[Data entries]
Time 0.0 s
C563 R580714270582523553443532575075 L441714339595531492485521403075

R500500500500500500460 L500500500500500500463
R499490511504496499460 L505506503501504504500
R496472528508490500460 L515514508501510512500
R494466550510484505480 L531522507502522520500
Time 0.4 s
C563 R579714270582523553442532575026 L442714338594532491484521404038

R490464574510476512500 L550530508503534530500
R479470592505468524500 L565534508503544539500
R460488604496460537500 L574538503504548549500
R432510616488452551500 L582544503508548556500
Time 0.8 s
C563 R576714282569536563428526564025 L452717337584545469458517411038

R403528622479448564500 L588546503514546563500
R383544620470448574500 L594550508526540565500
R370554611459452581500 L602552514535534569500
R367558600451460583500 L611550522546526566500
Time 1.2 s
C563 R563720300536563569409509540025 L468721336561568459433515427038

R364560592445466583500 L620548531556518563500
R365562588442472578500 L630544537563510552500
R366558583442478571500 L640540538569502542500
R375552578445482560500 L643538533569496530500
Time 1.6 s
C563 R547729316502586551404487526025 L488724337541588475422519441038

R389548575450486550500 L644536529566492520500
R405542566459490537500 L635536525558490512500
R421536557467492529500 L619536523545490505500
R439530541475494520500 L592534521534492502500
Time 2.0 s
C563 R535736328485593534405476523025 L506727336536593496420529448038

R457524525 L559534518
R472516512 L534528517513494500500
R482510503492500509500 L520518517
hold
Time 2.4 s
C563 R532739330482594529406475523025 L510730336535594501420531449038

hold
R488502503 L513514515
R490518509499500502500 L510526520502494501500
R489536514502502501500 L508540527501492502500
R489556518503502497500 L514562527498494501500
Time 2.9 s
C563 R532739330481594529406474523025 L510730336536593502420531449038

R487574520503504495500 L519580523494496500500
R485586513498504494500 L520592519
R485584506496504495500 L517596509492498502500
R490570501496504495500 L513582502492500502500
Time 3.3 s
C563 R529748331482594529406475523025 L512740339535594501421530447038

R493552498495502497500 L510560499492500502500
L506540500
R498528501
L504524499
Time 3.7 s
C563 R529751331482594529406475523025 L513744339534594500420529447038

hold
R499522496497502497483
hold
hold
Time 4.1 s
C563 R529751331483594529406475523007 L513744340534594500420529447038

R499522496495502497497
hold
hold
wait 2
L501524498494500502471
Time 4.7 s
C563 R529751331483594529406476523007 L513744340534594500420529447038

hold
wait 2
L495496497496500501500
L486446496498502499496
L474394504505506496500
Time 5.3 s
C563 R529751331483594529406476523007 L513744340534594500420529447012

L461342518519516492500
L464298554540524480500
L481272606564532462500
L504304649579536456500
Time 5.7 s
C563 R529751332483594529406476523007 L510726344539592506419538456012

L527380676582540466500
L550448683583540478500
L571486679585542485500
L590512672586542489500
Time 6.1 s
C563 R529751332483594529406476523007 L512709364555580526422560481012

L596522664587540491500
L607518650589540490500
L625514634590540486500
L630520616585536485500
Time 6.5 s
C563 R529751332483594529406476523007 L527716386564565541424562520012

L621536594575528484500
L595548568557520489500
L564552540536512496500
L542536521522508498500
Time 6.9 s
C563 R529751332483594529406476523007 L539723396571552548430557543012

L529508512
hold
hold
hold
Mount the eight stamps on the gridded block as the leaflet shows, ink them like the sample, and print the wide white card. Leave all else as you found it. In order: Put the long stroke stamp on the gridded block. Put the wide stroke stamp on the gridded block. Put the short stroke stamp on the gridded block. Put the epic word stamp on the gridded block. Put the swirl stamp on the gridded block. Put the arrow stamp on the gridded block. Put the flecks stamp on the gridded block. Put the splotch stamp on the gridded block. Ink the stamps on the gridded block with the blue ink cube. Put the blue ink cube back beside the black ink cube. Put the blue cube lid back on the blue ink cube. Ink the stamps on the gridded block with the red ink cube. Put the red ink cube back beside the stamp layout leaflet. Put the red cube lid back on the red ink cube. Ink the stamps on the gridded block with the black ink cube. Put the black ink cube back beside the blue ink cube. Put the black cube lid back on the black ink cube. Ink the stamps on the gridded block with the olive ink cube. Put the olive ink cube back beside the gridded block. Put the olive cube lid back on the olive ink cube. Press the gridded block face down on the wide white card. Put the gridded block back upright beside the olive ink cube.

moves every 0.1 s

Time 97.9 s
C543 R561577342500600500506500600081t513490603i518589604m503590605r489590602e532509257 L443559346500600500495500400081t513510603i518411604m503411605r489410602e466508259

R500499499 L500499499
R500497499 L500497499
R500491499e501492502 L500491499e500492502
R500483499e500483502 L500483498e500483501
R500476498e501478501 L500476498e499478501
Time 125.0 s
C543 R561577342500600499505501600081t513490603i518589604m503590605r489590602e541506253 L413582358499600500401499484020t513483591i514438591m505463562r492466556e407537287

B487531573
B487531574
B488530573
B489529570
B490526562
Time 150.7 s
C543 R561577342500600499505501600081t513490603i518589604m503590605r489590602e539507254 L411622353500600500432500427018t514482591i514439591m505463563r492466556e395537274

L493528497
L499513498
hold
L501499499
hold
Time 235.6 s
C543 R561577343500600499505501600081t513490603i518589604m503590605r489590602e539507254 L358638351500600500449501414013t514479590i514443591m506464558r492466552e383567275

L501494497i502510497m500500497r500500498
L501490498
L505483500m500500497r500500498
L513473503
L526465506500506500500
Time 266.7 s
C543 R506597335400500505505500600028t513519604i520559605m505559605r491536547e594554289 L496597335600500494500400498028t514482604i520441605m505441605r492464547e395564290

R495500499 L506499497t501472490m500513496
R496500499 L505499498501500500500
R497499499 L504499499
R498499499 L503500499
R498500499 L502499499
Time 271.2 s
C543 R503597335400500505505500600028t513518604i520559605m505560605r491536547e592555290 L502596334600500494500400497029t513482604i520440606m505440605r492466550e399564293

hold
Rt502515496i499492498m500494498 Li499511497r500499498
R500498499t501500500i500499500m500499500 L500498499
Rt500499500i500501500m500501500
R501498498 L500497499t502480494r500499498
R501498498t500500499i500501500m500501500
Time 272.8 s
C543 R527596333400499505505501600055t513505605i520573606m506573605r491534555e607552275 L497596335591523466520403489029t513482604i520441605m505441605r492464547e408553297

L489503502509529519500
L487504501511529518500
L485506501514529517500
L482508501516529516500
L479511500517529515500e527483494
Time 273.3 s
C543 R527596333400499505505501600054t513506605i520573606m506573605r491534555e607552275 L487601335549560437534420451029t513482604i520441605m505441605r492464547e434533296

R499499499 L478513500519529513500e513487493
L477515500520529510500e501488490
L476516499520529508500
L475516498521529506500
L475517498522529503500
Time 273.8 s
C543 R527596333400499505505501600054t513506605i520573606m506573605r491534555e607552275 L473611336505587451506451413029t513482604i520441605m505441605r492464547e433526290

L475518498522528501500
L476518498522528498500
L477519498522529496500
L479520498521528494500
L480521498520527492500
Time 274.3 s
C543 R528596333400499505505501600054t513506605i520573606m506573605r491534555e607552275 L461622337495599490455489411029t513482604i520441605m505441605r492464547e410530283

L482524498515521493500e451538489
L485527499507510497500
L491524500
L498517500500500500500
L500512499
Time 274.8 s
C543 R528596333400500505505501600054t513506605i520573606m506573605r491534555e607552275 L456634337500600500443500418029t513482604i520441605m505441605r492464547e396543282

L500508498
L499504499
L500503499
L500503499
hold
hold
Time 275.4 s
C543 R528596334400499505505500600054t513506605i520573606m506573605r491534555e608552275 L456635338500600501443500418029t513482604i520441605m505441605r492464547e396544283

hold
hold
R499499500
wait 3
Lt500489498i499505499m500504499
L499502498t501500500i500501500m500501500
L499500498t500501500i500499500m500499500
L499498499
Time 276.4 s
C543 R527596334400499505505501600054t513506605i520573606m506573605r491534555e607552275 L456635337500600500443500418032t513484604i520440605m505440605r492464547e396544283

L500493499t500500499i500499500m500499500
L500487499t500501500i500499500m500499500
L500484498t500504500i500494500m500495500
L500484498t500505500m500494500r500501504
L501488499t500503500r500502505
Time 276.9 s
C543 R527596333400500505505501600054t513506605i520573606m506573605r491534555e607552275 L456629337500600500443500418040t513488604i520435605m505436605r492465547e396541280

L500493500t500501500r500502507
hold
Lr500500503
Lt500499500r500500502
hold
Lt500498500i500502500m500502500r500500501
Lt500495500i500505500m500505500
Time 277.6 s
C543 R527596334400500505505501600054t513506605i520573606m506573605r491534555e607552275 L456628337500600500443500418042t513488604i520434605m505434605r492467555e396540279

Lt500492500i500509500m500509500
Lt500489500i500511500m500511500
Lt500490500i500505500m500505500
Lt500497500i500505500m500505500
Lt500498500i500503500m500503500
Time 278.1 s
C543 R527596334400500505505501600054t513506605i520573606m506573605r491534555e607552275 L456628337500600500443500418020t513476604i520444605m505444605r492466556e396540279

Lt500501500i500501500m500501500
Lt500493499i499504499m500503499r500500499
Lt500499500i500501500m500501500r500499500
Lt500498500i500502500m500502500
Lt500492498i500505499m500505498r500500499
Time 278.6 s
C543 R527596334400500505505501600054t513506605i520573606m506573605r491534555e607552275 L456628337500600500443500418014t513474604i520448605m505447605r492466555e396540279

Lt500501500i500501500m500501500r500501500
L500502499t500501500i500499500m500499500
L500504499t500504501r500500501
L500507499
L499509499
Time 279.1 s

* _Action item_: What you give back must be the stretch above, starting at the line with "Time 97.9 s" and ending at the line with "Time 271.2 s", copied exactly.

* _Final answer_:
Time 97.9 s
C543 R561577342500600500506500600081t513490603i518589604m503590605r489590602e532509257 L443559346500600500495500400081t513510603i518411604m503411605r489410602e466508259

R500499499 L500499499
R500497499 L500497499
R500491499e501492502 L500491499e500492502
R500483499e500483502 L500483498e500483501
R500476498e501478501 L500476498e499478501
Time 125.0 s
C543 R561577342500600499505501600081t513490603i518589604m503590605r489590602e541506253 L413582358499600500401499484020t513483591i514438591m505463562r492466556e407537287

B487531573
B487531574
B488530573
B489529570
B490526562
Time 150.7 s
C543 R561577342500600499505501600081t513490603i518589604m503590605r489590602e539507254 L411622353500600500432500427018t514482591i514439591m505463563r492466556e395537274

L493528497
L499513498
hold
L501499499
hold
Time 235.6 s
C543 R561577343500600499505501600081t513490603i518589604m503590605r489590602e539507254 L358638351500600500449501414013t514479590i514443591m506464558r492466552e383567275

L501494497i502510497m500500497r500500498
L501490498
L505483500m500500497r500500498
L513473503
L526465506500506500500
Time 266.7 s
C543 R506597335400500505505500600028t513519604i520559605m505559605r491536547e594554289 L496597335600500494500400498028t514482604i520441605m505441605r492464547e395564290

R495500499 L506499497t501472490m500513496
R496500499 L505499498501500500500
R497499499 L504499499
R498499499 L503500499
R498500499 L502499499
Time 271.2 s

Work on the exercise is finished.